Doing Personal LAPS: LLM-Augmented Dialogue Construction for Personalized Multi-Session Conversational Search

Hideaki Joko,Shubham Chatterjee,Andrew Ramsay,Arjen P. de Vries,Jeff Dalton,Faegheh Hasibi
DOI: https://doi.org/10.1145/3626772.3657815
2024-05-06
Abstract:The future of conversational agents will provide users with personalized information responses.

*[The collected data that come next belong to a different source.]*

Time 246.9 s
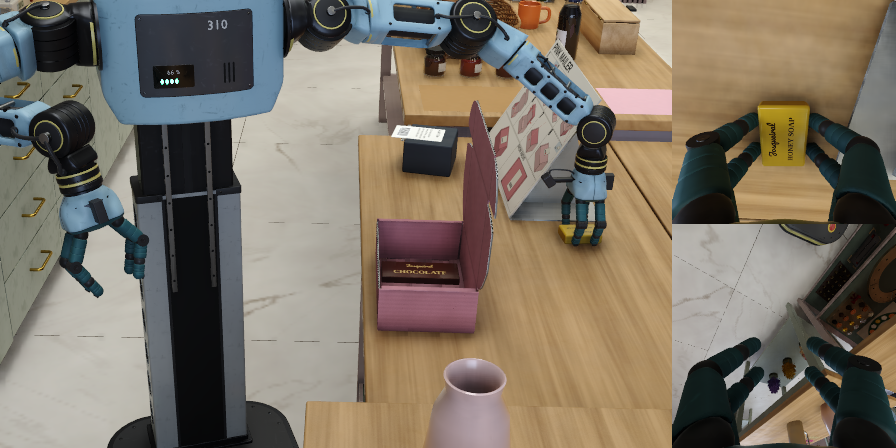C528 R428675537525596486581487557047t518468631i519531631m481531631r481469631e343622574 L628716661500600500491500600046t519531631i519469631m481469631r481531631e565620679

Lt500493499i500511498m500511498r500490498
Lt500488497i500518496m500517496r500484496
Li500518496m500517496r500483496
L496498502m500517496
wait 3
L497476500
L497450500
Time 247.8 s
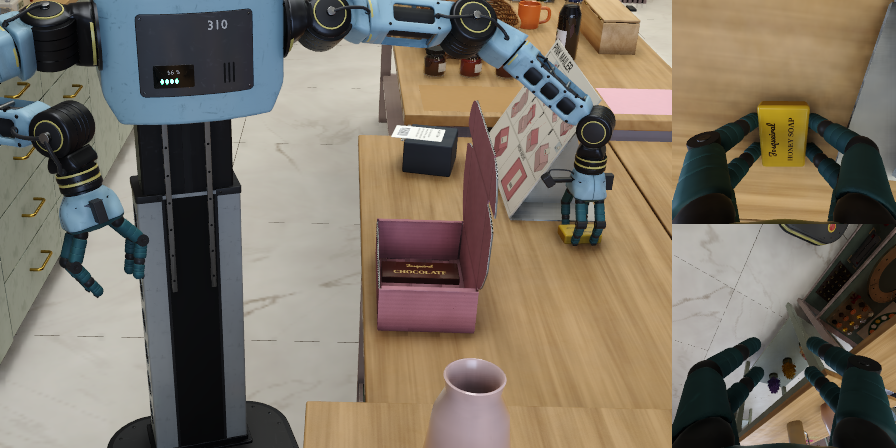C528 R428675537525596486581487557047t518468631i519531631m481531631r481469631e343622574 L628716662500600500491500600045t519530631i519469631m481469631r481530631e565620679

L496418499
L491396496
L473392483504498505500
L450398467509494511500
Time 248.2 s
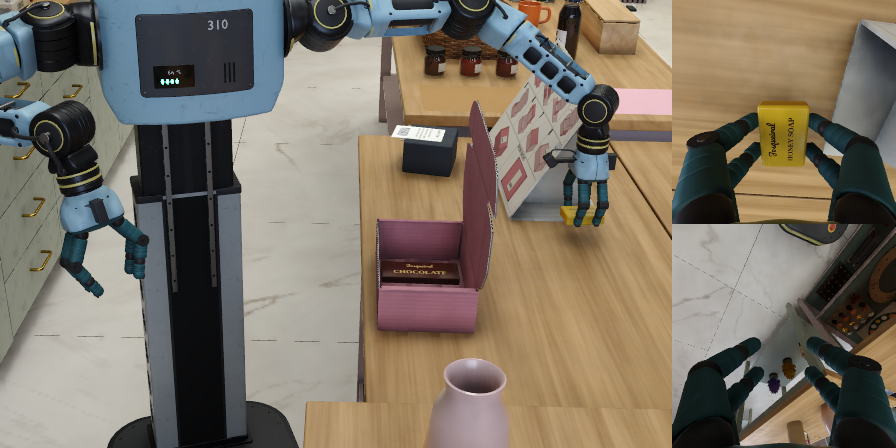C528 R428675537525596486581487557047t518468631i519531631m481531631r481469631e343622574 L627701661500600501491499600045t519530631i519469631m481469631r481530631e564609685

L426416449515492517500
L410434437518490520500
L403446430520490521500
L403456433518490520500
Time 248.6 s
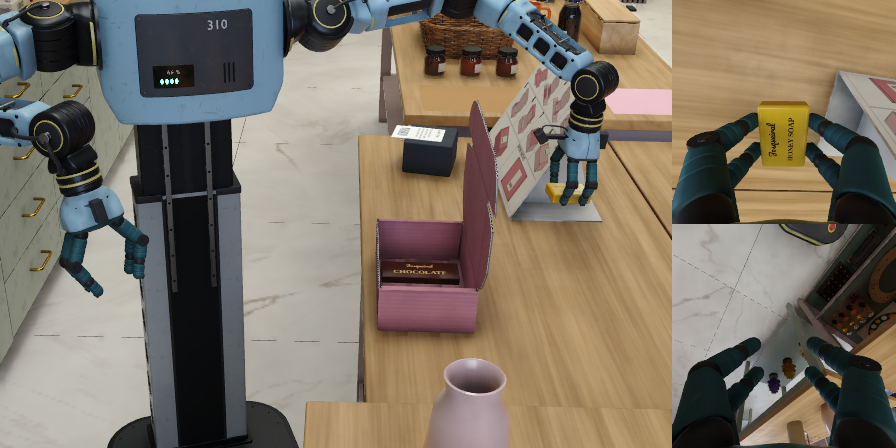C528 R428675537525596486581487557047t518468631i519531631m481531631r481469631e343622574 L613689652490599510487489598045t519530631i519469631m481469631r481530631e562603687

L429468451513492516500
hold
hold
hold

However, a significant challenge in developing models is the lack of large-scale dialogue datasets that span multiple sessions and reflect real-world user preferences. Previous approaches rely on experts in a wizard-of-oz setup that is difficult to scale, particularly for personalized tasks. Our method, LAPS, addresses this by using large language models (LLMs) to guide a single human worker in generating personalized dialogues. This method has proven to speed up the creation process and improve quality. LAPS can collect large-scale, human-written, multi-session, and multi-domain conversations, including extracting user preferences. When compared to existing datasets, LAPS-produced conversations are as natural and diverse as expert-created ones, which stays in contrast with fully synthetic methods. The collected dataset is suited to train preference extraction and personalized response generation. Our results show that responses generated explicitly using extracted preferences better match user's actual preferences, highlighting the value of using extracted preferences over simple dialogue history. Overall, LAPS introduces a new method to leverage LLMs to create realistic personalized conversational data more efficiently and effectively than previous methods.
Information Retrieval
What problem does this paper attempt to address?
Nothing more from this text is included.